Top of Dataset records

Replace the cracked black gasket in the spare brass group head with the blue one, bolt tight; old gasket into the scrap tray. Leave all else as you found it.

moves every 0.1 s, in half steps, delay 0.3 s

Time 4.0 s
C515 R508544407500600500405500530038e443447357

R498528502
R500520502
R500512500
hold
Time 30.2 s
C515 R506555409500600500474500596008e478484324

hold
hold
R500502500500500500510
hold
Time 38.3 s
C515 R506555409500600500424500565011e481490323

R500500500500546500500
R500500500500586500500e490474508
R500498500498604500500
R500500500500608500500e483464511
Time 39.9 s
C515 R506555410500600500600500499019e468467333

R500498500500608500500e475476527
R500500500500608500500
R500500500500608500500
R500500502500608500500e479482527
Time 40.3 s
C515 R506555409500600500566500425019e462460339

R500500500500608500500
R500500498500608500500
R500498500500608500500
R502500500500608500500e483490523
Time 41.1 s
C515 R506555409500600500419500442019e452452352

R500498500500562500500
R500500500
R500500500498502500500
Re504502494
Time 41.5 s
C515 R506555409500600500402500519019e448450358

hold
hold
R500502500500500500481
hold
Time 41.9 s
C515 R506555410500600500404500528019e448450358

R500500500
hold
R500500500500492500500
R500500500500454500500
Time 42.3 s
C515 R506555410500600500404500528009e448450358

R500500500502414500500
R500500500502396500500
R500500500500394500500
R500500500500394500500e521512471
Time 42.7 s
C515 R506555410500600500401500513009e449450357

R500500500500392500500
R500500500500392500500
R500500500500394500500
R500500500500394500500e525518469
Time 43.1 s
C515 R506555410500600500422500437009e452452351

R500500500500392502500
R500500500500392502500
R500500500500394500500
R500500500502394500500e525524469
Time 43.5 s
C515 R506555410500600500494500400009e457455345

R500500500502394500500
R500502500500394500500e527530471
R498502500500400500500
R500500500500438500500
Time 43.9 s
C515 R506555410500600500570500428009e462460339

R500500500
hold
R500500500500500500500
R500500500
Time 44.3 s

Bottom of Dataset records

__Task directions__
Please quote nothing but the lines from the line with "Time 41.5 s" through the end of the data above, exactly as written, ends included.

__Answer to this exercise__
Time 41.5 s
C515 R506555409500600500402500519019e448450358

hold
hold
R500502500500500500481
hold
Time 41.9 s
C515 R506555410500600500404500528019e448450358

R500500500
hold
R500500500500492500500
R500500500500454500500
Time 42.3 s
C515 R506555410500600500404500528009e448450358

R500500500502414500500
R500500500502396500500
R500500500500394500500
R500500500500394500500e521512471
Time 42.7 s
C515 R506555410500600500401500513009e449450357

R500500500500392500500
R500500500500392500500
R500500500500394500500
R500500500500394500500e525518469
Time 43.1 s
C515 R506555410500600500422500437009e452452351

R500500500500392502500
R500500500500392502500
R500500500500394500500
R500500500502394500500e525524469
Time 43.5 s
C515 R506555410500600500494500400009e457455345

R500500500502394500500
R500502500500394500500e527530471
R498502500500400500500
R500500500500438500500
Time 43.9 s
C515 R506555410500600500570500428009e462460339

R500500500
hold
R500500500500500500500
R500500500
Time 44.3 s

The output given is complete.